Member of Uttar Pradesh Legislative Council
- Incumbent
- Assumed office 2010
- Preceded by: Anand Bhushan Singh
- Constituency: Pratapgarh Local Authorities
- In office 2004–2004
- Preceded by: Himself
- Succeeded by: Anand Bhushan Singh (by-poll)
- Constituency: Pratapgarh Local Authorities
- In office 1998–2004
- Succeeded by: Himself
- Constituency: Pratapgarh Local Authorities

Member of Parliament, Lok Sabha
- In office 2004–2009
- Preceded by: Rajkumari Ratna Singh
- Succeeded by: Rajkumari Ratna Singh
- Constituency: Pratapgarh

Personal details
- Born: 14 April 1970 (age 56) Jamon, Uttar Pradesh, India
- Party: Jansatta Dal (Loktantrik)
- Other political affiliations: Samajwadi Party
- Spouse: Madhurima Singh ​(m. 1997)​
- Relations: Rudra Pratap Singh (uncle)
- Children: 3 (1 son and 2 daughters)

= Akshay Pratap Singh =

Indian politician

Akshay Pratap Singh alias Gopal Ji (born 14 April 1970) is an Indian politician from Pratapgarh (Lok Sabha constituency) in Uttar Pradesh. He is the member of Uttar Pradesh Legislative Council. He has been elected as a MLC for the fifth consecutive time since 1998 from the same constituency.

==Political career==
He started his political career in 1998 by contesting Uttar Pradesh Legislative Council elections as an independent candidate from the Pratapgarh seat. He won independently on Pratapgarh seat for 2 consecutive times. He is the Senior Leader and one of the founding members of Jansatta Dal Loktantrik whose President is Raghuraj Pratap Singh. He won the Pratapgarh seat in 2004 from Samajwadi Party. However, he lost the 2009 Indian general elections to Ratna Singh.

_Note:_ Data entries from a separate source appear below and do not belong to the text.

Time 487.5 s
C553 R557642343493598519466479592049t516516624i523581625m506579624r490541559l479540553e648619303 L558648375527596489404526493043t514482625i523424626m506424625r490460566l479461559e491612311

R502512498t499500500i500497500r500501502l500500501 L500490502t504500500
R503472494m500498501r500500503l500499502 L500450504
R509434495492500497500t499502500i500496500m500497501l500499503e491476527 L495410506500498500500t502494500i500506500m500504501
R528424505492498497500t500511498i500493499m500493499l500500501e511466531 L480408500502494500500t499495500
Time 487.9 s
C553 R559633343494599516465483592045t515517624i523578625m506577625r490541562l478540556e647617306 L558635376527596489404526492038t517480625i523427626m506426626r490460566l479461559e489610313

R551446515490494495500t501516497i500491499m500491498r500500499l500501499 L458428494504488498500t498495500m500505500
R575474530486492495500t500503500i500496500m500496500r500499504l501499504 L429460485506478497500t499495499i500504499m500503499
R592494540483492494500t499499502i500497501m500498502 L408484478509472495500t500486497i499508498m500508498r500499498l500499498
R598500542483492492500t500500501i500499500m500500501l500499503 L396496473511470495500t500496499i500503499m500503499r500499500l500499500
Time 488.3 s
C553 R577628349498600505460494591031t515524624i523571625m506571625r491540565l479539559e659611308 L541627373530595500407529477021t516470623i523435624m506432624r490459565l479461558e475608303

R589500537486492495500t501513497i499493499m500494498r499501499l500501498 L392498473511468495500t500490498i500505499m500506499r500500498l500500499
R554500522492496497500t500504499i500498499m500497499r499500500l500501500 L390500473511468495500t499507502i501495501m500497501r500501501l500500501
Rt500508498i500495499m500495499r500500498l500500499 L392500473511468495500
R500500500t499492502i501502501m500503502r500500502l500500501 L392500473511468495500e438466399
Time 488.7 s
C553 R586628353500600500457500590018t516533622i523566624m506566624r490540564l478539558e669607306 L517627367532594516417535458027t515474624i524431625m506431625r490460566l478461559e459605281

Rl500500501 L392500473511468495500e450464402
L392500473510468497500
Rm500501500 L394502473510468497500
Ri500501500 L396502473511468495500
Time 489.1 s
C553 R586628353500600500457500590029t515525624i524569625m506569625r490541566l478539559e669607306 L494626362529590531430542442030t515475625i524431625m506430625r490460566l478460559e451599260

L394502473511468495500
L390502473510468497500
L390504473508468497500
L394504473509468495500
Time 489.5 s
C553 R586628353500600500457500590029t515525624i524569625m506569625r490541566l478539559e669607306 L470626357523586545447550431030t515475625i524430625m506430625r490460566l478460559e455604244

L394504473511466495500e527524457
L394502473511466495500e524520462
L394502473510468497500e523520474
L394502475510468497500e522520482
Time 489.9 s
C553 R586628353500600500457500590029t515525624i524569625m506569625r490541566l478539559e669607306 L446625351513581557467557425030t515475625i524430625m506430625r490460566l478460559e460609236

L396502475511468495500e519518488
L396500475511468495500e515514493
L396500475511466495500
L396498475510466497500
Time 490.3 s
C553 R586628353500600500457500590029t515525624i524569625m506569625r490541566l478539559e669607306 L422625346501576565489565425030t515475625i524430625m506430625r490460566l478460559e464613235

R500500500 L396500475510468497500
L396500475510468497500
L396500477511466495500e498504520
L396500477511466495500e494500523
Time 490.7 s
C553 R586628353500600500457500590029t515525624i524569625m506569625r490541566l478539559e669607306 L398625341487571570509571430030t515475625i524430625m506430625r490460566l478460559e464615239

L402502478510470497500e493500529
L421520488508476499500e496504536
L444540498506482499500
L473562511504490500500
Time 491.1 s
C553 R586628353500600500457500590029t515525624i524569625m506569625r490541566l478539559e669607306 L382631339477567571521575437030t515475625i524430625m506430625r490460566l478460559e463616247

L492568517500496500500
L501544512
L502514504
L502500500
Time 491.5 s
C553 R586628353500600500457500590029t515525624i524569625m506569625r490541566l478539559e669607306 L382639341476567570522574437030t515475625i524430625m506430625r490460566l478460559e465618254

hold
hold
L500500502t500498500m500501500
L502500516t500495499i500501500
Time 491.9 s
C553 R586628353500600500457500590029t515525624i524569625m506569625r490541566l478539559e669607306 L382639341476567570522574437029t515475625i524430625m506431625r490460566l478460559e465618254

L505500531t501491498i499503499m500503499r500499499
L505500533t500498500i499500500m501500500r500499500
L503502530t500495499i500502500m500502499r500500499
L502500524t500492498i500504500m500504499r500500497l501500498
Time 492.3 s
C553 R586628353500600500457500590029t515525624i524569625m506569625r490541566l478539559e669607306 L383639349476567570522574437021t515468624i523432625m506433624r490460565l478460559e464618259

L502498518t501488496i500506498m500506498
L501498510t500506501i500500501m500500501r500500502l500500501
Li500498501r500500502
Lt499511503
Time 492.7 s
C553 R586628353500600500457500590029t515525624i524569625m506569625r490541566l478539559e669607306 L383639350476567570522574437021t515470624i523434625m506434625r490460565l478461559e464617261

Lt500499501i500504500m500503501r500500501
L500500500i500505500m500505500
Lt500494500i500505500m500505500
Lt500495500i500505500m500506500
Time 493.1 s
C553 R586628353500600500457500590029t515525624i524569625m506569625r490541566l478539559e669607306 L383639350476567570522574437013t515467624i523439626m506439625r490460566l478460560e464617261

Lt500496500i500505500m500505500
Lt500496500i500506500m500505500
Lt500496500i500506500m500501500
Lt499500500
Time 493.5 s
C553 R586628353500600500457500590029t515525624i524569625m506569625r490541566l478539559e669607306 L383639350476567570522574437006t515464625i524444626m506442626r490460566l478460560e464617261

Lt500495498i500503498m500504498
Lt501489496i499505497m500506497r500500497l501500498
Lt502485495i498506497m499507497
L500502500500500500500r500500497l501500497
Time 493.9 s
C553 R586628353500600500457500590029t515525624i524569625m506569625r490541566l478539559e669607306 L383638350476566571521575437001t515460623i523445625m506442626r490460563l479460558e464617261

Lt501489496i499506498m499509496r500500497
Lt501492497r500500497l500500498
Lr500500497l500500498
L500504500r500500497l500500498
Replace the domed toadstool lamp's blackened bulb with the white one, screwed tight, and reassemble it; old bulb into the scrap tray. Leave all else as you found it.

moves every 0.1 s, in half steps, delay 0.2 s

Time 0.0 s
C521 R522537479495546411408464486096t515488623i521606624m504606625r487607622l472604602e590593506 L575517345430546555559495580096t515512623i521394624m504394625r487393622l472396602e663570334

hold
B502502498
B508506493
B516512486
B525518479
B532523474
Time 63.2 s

Singh has served multiple terms in the Uttar Pradesh Legislative Council and was elected as a Member of Parliament from Pratapgarh in 2004 representing the Samajwadi Party. In April 2022 at Uttar Pradesh Member of Legislative Council election he defeated BJP candidate Haripratap Singh by a margin of 1,091 and becoming MLC for the fifth time at Pratapgarh. As of April 2024, reports indicate that Singh, along with other erstwhile royals from Uttar Pradesh, was notably absent from the Lok Sabha elections, reflecting a shift away from their historical influence in the region.

==Personal life==

He is the son of Shri Lal Shivpratap Singh, the younger brother of the heir of Jamon estate. He is the nephew of ex-MP Barabanki late Raja Dr. Rudra Pratap Singh (Raja Jamon Estate). He is the cousin of the politician Raja Bhaiya.

==Controversies==
He is considered one of the most influential and powerful politicians of Uttar Pradesh and his name has been in a lot of controversies in UP politics.
 On 2 November 2002, Mayawati-led government in Uttar Pradesh declared him a terrorist, and he was sent to jail under Prevention of Terrorism Act (POTA), along with his cousin's father Raja saheb Uday Pratap Singh and cousin Raghuraj Pratap Singh (Raja Bhaiya). Subsequently, Akshay managed to get bail, but Raghuraj's pleas were rejected many times.

In June 2014, an FIR was filed againist Akshay and 7 other people for the murder of Mahendra Pratap Singh who was the son of a senior INC leader namely Jang Bahadur Singh from Amethi. According to local sources Jang Bahadur and Akshay Pratap have had bad blood between them before the murder took place thats why akshay was the prime suspect in this case. Mahendra Pratap and his driver was shot dead while deshraj was injured in the firing that took place in Daulatpur village of Jagdishpur.

In February 2023, a complaint was filed against him by the wife of Raja Bhaiya, a prominent politician, alleging fraudulent acquisition of majority shares in a company.

Akshay Pratap Singh is facing several criminal cases, including one that is being investigated by the Central Bureau of Investigation.